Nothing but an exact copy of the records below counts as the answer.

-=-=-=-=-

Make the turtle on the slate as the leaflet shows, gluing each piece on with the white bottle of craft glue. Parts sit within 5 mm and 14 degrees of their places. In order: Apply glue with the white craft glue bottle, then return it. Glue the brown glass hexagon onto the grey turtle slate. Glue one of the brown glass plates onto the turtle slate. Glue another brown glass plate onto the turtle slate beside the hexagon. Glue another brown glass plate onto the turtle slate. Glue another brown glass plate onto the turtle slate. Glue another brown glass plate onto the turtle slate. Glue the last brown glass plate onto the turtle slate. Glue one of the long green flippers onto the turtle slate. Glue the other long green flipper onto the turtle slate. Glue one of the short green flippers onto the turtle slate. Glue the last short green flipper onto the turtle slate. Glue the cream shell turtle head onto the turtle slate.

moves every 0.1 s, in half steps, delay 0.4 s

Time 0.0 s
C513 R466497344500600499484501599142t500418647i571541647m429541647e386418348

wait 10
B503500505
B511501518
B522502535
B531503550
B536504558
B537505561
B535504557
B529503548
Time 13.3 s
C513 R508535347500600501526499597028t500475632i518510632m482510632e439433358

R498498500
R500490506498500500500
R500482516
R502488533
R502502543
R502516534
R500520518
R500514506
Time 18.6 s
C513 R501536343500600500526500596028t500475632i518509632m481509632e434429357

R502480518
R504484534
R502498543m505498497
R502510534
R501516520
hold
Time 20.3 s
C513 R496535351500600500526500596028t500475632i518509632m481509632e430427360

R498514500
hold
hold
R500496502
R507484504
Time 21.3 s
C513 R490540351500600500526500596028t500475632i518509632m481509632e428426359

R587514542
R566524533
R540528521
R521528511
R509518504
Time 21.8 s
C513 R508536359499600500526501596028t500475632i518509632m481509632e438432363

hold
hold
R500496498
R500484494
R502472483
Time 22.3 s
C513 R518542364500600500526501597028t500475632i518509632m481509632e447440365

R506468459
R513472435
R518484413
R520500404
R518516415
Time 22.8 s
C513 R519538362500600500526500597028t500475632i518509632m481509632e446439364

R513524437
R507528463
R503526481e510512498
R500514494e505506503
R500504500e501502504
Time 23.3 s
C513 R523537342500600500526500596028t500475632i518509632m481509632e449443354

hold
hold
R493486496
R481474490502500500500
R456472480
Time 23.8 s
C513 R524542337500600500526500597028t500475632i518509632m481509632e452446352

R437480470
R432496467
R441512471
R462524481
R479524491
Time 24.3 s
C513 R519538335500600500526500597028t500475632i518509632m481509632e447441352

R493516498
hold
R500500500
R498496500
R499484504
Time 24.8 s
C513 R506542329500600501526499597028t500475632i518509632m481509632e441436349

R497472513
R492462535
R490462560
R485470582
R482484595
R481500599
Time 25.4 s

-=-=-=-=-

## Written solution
Make the turtle on the slate as the leaflet shows, gluing each piece on with the white bottle of craft glue. Parts sit within 5 mm and 14 degrees of their places. In order: Apply glue with the white craft glue bottle, then return it. Glue the brown glass hexagon onto the grey turtle slate. Glue one of the brown glass plates onto the turtle slate. Glue another brown glass plate onto the turtle slate beside the hexagon. Glue another brown glass plate onto the turtle slate. Glue another brown glass plate onto the turtle slate. Glue another brown glass plate onto the turtle slate. Glue the last brown glass plate onto the turtle slate. Glue one of the long green flippers onto the turtle slate. Glue the other long green flipper onto the turtle slate. Glue one of the short green flippers onto the turtle slate. Glue the last short green flipper onto the turtle slate. Glue the cream shell turtle head onto the turtle slate.

moves every 0.1 s, in half steps, delay 0.4 s

Time 0.0 s
C513 R466497344500600499484501599142t500418647i571541647m429541647e386418348

wait 10
B503500505
B511501518
B522502535
B531503550
B536504558
B537505561
B535504557
B529503548
Time 13.3 s
C513 R508535347500600501526499597028t500475632i518510632m482510632e439433358

R498498500
R500490506498500500500
R500482516
R502488533
R502502543
R502516534
R500520518
R500514506
Time 18.6 s
C513 R501536343500600500526500596028t500475632i518509632m481509632e434429357

R502480518
R504484534
R502498543m505498497
R502510534
R501516520
hold
Time 20.3 s
C513 R496535351500600500526500596028t500475632i518509632m481509632e430427360

R498514500
hold
hold
R500496502
R507484504
Time 21.3 s
C513 R490540351500600500526500596028t500475632i518509632m481509632e428426359

R587514542
R566524533
R540528521
R521528511
R509518504
Time 21.8 s
C513 R508536359499600500526501596028t500475632i518509632m481509632e438432363

hold
hold
R500496498
R500484494
R502472483
Time 22.3 s
C513 R518542364500600500526501597028t500475632i518509632m481509632e447440365

R506468459
R513472435
R518484413
R520500404
R518516415
Time 22.8 s
C513 R519538362500600500526500597028t500475632i518509632m481509632e446439364

R513524437
R507528463
R503526481e510512498
R500514494e505506503
R500504500e501502504
Time 23.3 s
C513 R523537342500600500526500596028t500475632i518509632m481509632e449443354

hold
hold
R493486496
R481474490502500500500
R456472480
Time 23.8 s
C513 R524542337500600500526500597028t500475632i518509632m481509632e452446352

R437480470
R432496467
R441512471
R462524481
R479524491
Time 24.3 s
C513 R519538335500600500526500597028t500475632i518509632m481509632e447441352

R493516498
hold
R500500500
R498496500
R499484504
Time 24.8 s
C513 R506542329500600501526499597028t500475632i518509632m481509632e441436349

R497472513
R492462535
R490462560
R485470582
R482484595
R481500599
Time 25.4 s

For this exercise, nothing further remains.